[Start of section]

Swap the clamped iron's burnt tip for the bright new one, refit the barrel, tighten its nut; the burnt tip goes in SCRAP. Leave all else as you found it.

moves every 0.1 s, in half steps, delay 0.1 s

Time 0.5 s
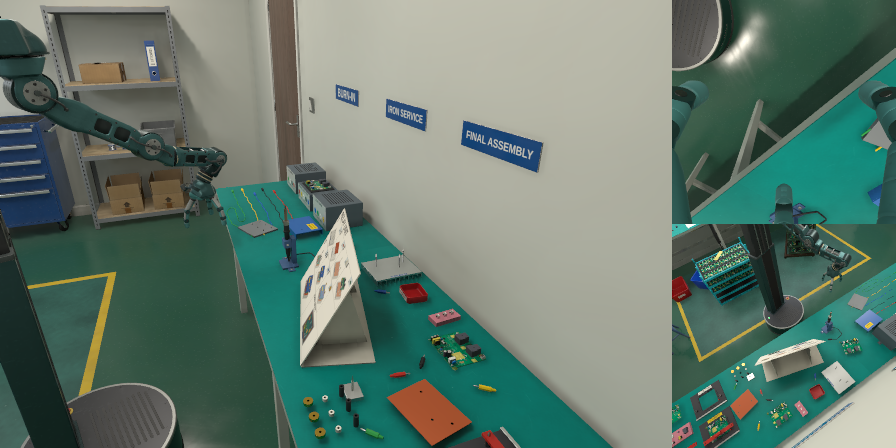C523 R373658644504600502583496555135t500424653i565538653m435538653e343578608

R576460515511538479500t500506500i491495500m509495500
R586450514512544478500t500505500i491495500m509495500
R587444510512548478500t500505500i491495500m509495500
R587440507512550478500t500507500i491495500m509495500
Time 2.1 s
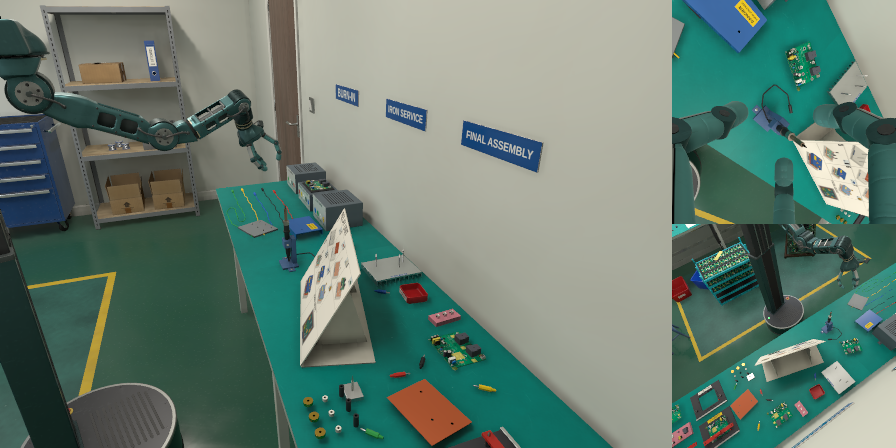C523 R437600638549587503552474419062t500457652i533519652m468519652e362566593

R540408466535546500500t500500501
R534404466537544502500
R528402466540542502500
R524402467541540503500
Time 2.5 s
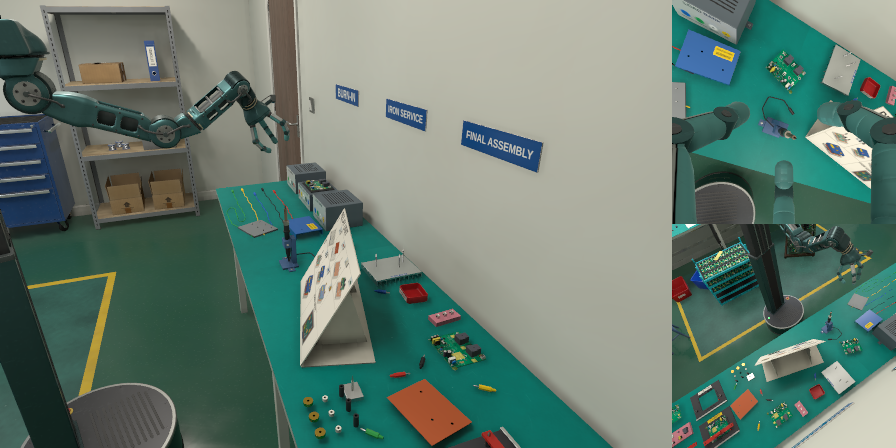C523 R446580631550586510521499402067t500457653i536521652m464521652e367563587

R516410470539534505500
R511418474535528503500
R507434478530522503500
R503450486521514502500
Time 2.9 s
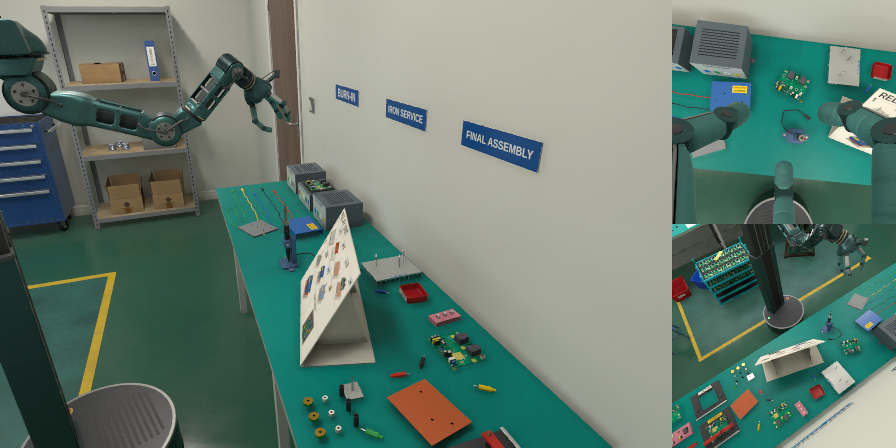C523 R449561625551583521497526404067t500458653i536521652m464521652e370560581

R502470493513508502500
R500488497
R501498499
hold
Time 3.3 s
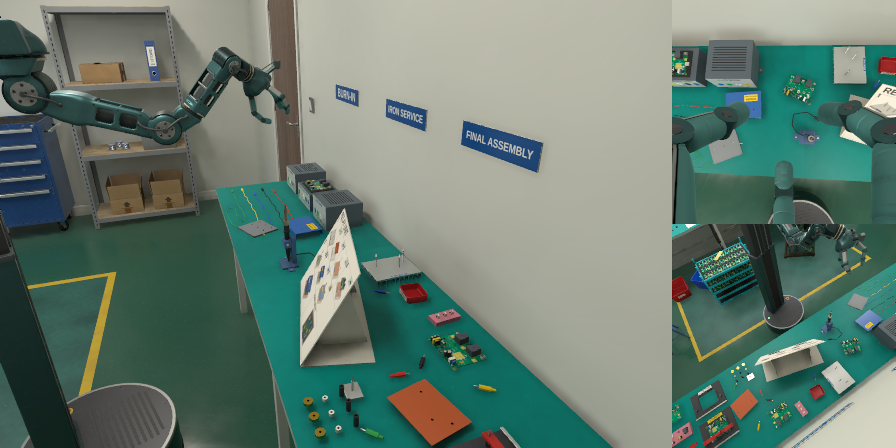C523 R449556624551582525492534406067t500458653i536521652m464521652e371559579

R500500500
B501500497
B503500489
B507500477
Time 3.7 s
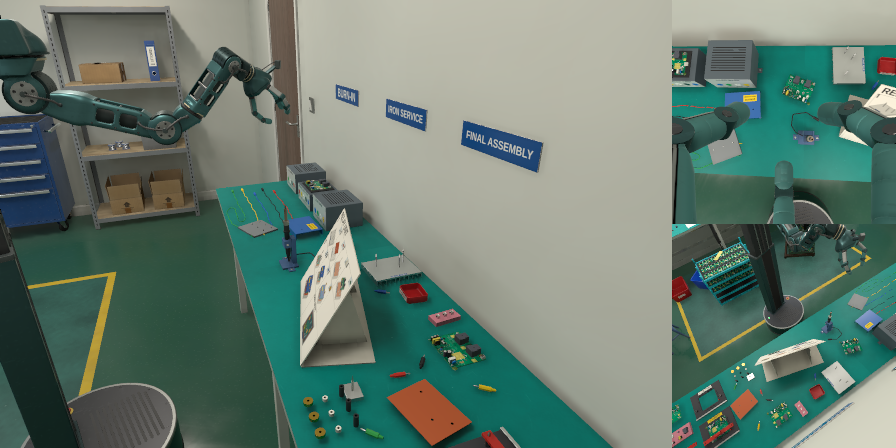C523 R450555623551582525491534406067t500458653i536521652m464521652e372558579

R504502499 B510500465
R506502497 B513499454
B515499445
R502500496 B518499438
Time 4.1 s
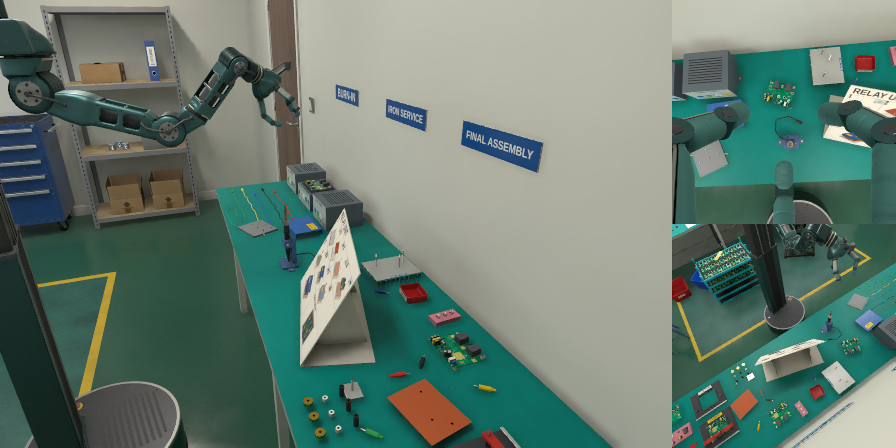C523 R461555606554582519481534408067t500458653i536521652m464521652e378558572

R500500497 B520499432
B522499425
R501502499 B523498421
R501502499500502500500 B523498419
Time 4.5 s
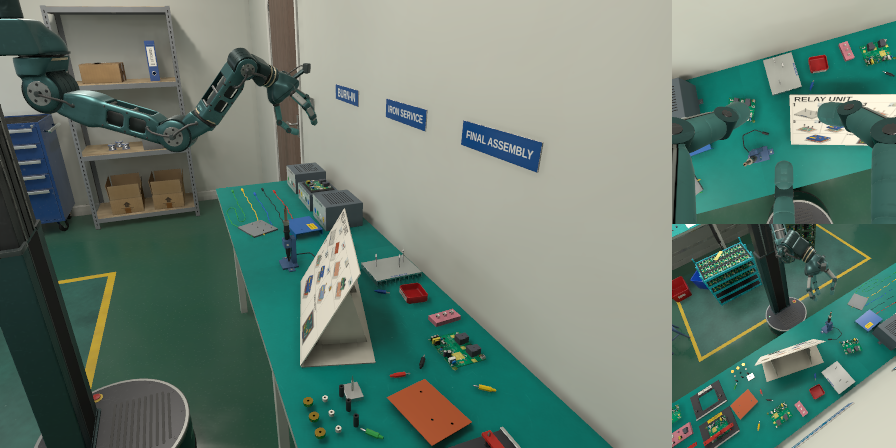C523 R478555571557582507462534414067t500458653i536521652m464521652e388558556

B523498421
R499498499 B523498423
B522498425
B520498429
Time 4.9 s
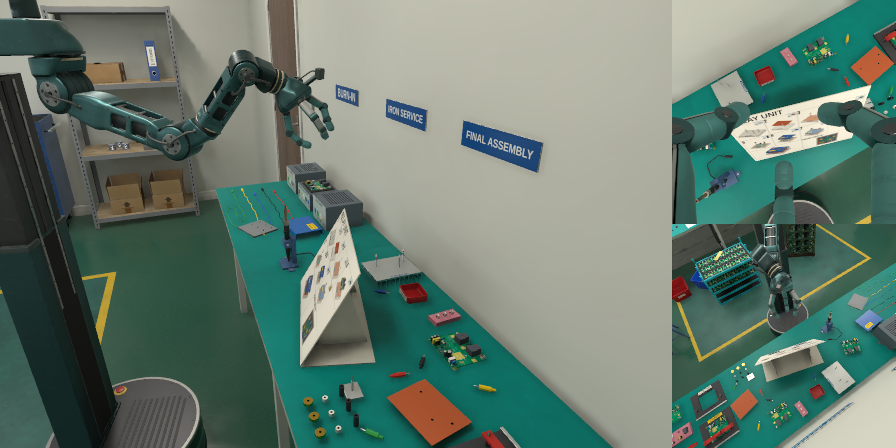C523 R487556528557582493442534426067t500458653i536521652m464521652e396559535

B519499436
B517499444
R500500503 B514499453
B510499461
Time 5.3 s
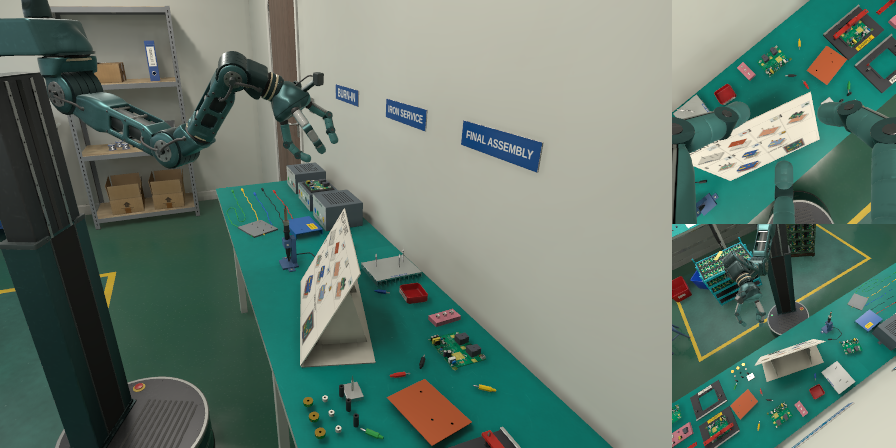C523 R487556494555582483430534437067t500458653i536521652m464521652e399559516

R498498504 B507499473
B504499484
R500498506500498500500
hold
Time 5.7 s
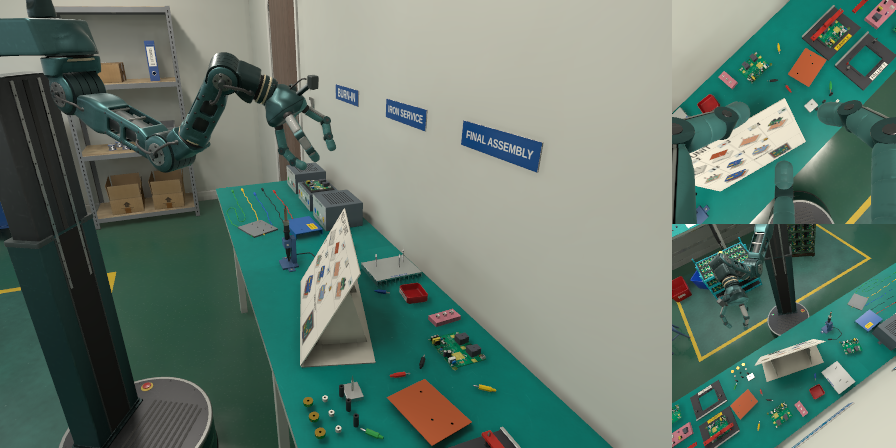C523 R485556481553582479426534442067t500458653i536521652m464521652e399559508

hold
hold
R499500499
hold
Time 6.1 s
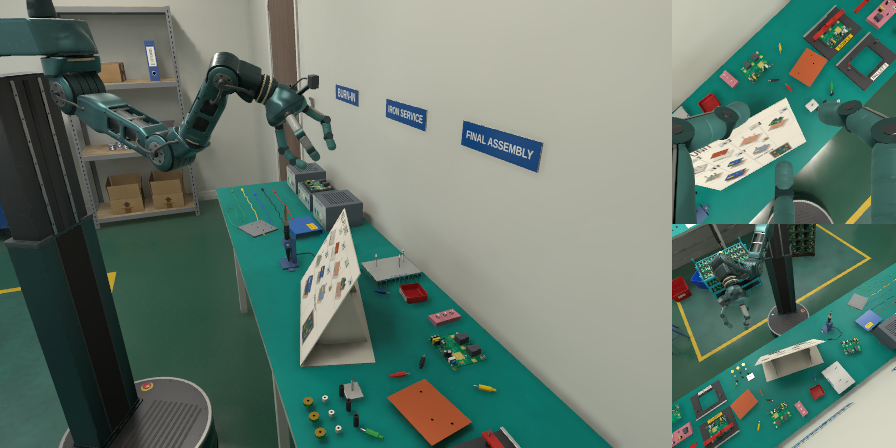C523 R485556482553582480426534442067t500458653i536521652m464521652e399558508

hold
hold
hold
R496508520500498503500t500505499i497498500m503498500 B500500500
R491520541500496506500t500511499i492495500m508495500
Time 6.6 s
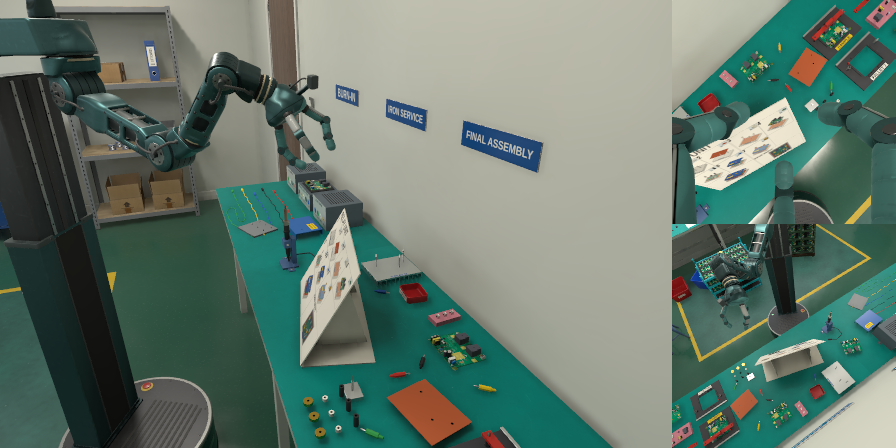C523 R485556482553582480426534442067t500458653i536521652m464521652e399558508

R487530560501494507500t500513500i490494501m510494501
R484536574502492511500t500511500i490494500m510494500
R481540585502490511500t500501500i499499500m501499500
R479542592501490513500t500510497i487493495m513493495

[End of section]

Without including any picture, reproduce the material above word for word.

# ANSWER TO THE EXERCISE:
Swap the clamped iron's burnt tip for the bright new one, refit the barrel, tighten its nut; the burnt tip goes in SCRAP. Leave all else as you found it.

moves every 0.1 s, in half steps, delay 0.1 s

Time 0.5 s
C523 R373658644504600502583496555135t500424653i565538653m435538653e343578608

R576460515511538479500t500506500i491495500m509495500
R586450514512544478500t500505500i491495500m509495500
R587444510512548478500t500505500i491495500m509495500
R587440507512550478500t500507500i491495500m509495500
Time 2.1 s
C523 R437600638549587503552474419062t500457652i533519652m468519652e362566593

R540408466535546500500t500500501
R534404466537544502500
R528402466540542502500
R524402467541540503500
Time 2.5 s
C523 R446580631550586510521499402067t500457653i536521652m464521652e367563587

R516410470539534505500
R511418474535528503500
R507434478530522503500
R503450486521514502500
Time 2.9 s
C523 R449561625551583521497526404067t500458653i536521652m464521652e370560581

R502470493513508502500
R500488497
R501498499
hold
Time 3.3 s
C523 R449556624551582525492534406067t500458653i536521652m464521652e371559579

R500500500
B501500497
B503500489
B507500477
Time 3.7 s
C523 R450555623551582525491534406067t500458653i536521652m464521652e372558579

R504502499 B510500465
R506502497 B513499454
B515499445
R502500496 B518499438
Time 4.1 s
C523 R461555606554582519481534408067t500458653i536521652m464521652e378558572

R500500497 B520499432
B522499425
R501502499 B523498421
R501502499500502500500 B523498419
Time 4.5 s
C523 R478555571557582507462534414067t500458653i536521652m464521652e388558556

B523498421
R499498499 B523498423
B522498425
B520498429
Time 4.9 s
C523 R487556528557582493442534426067t500458653i536521652m464521652e396559535

B519499436
B517499444
R500500503 B514499453
B510499461
Time 5.3 s
C523 R487556494555582483430534437067t500458653i536521652m464521652e399559516

R498498504 B507499473
B504499484
R500498506500498500500
hold
Time 5.7 s
C523 R485556481553582479426534442067t500458653i536521652m464521652e399559508

hold
hold
R499500499
hold
Time 6.1 s
C523 R485556482553582480426534442067t500458653i536521652m464521652e399558508

hold
hold
hold
R496508520500498503500t500505499i497498500m503498500 B500500500
R491520541500496506500t500511499i492495500m508495500
Time 6.6 s
C523 R485556482553582480426534442067t500458653i536521652m464521652e399558508

R487530560501494507500t500513500i490494501m510494501
R484536574502492511500t500511500i490494500m510494500
R481540585502490511500t500501500i499499500m501499500
R479542592501490513500t500510497i487493495m513493495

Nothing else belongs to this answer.